Eczema is a skin condition plaguing millions of people. It's especially tough to handle in Florida, where the heat causes many people to wear long sleeves and pants to hide red, itchy skin.
But one Tampa woman has found help, and you can, too.
“Anyone [who has] experienced an open wound, pretty much imagine that all over your body," Melanie Villarosa said.
She has lived with extreme eczema for 29 years.
“I remember like in middle school, you know kids would be handing me like coupons for lotions or asking me if i was in a fire or what happened," Villarosa said.
She had nearly lost hope, but then she met Dr. Seth Forman and enrolled in an experimental drug trial.

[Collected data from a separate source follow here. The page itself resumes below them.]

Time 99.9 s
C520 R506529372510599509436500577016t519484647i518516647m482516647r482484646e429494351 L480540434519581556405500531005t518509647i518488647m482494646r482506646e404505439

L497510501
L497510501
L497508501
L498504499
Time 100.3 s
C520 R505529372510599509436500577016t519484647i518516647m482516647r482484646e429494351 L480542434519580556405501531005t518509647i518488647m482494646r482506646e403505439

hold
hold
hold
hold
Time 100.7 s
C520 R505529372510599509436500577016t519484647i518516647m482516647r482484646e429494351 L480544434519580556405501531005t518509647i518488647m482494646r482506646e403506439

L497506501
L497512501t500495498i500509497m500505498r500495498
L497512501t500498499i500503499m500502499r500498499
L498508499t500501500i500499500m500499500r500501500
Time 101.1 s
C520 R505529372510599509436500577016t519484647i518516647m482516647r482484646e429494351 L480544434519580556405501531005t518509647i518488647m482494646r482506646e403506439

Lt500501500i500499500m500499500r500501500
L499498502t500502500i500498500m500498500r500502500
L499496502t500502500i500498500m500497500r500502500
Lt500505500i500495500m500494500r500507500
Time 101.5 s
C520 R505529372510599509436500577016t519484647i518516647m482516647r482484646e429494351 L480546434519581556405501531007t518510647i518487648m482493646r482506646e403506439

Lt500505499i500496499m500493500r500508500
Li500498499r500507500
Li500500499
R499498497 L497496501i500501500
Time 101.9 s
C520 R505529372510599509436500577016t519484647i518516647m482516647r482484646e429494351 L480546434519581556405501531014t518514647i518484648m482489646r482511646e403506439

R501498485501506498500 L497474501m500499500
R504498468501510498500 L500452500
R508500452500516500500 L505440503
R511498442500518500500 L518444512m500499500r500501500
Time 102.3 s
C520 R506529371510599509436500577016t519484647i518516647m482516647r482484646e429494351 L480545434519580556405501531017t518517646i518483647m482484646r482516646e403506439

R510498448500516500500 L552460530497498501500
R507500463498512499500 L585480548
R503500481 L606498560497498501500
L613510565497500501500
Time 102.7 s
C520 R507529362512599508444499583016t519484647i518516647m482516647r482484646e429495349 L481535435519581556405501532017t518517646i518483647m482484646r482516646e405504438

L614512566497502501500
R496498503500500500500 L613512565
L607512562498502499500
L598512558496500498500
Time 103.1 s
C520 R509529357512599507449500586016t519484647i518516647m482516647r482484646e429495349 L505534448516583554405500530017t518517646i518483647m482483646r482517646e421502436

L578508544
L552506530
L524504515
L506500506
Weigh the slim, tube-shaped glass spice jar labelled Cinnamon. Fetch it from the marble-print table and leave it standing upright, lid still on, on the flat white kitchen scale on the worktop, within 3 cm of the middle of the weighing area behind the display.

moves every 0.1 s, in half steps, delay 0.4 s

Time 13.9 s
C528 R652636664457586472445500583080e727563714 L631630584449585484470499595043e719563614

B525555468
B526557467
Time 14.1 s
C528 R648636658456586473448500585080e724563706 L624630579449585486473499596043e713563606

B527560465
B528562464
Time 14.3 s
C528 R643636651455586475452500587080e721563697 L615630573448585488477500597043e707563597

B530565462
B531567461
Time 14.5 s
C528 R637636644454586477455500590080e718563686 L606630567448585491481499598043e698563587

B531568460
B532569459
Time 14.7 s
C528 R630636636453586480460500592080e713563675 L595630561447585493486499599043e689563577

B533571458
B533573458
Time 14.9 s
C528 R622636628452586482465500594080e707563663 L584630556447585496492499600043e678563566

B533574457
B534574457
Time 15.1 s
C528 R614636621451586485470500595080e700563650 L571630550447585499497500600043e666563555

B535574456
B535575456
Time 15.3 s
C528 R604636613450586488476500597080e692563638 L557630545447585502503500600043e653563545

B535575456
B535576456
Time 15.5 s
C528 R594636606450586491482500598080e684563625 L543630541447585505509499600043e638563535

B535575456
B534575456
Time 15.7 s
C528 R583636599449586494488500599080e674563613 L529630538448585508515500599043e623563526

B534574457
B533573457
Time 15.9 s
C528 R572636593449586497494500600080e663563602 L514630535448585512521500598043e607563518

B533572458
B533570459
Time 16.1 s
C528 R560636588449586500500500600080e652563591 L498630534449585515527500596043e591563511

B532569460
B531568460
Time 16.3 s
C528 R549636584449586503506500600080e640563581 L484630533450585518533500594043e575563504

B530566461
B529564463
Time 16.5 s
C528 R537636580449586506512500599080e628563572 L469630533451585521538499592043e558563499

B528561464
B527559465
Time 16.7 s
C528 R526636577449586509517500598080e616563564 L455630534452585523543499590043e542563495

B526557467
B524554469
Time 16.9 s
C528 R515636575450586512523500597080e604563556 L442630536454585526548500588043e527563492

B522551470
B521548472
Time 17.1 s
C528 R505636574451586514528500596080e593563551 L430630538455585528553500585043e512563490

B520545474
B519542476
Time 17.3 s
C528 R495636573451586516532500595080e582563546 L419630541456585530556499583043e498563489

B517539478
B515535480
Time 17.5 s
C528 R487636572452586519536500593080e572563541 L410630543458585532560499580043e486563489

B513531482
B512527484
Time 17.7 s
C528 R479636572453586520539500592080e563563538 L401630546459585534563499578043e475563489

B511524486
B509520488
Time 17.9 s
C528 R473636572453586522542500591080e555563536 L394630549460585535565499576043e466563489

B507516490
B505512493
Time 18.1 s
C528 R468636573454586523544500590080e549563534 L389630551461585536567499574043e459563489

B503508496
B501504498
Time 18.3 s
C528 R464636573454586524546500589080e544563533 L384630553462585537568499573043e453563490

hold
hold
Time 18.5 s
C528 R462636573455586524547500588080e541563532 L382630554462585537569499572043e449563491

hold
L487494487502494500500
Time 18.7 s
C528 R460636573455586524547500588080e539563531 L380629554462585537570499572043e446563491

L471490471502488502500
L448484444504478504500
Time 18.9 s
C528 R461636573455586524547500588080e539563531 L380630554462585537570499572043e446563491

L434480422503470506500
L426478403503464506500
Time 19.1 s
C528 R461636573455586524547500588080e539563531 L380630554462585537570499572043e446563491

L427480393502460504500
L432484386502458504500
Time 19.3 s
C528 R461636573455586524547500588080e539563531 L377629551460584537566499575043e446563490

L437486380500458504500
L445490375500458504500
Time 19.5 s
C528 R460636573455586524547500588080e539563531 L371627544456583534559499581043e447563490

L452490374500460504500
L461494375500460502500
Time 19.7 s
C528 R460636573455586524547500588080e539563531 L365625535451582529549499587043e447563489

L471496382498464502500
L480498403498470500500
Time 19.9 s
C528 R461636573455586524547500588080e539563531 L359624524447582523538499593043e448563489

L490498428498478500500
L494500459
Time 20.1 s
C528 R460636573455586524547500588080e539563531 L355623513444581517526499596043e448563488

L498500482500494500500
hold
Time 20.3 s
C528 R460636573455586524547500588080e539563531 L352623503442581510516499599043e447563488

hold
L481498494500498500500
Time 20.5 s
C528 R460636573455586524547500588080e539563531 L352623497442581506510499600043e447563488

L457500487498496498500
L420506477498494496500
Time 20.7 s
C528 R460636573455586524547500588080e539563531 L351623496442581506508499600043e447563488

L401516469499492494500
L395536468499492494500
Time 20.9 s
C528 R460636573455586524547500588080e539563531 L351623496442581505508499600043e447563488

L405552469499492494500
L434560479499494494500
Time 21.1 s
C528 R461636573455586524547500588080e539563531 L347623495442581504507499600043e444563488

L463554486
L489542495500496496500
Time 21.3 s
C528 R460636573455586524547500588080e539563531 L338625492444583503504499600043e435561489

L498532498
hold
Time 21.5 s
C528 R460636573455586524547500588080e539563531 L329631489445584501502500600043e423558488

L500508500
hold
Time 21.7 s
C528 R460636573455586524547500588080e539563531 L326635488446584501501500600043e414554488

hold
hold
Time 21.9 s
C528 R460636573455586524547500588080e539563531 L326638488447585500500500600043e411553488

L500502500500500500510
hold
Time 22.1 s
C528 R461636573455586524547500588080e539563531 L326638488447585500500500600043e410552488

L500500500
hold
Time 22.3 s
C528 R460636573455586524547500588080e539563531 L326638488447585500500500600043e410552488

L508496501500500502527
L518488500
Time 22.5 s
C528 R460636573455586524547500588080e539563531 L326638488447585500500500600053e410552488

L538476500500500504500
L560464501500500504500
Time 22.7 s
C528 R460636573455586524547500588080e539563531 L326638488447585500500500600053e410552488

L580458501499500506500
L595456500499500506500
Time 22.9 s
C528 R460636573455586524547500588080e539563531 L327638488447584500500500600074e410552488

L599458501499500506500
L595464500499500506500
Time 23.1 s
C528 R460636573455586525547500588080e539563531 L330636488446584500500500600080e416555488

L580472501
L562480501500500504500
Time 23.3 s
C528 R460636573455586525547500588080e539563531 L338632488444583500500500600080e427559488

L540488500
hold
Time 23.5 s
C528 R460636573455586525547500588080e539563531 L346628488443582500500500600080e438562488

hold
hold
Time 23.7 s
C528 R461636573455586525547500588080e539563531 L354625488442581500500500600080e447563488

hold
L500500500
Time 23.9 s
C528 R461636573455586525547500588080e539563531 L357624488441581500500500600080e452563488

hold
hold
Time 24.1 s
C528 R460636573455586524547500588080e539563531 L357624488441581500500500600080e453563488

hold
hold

“What’s really exciting about the drugs we are now doing under trial currently is that they are very safe. They don’t seem to suppress the immune system the way some of these other prior medications have done in the past and most importantly they seem to not have as many side effects," Dr. Forman said.
"Within two or three weeks I could already see a difference and so today I don’t even know I have eczema,” Villarosa said.
Forman is accepting patients for two free eczema trials for adults now and a trial for kids in May. Villarosa said don't give up hope. Now her lifelong battle is a memory.
“I would look at my skin and I’ll see the scarsm, and I think it’s good to see the scars just [to] remind myself what I went through," she said.
Forman hopes a safe treatment, like the one helping Villarosa, will be FDA approved and on the market by early 2017.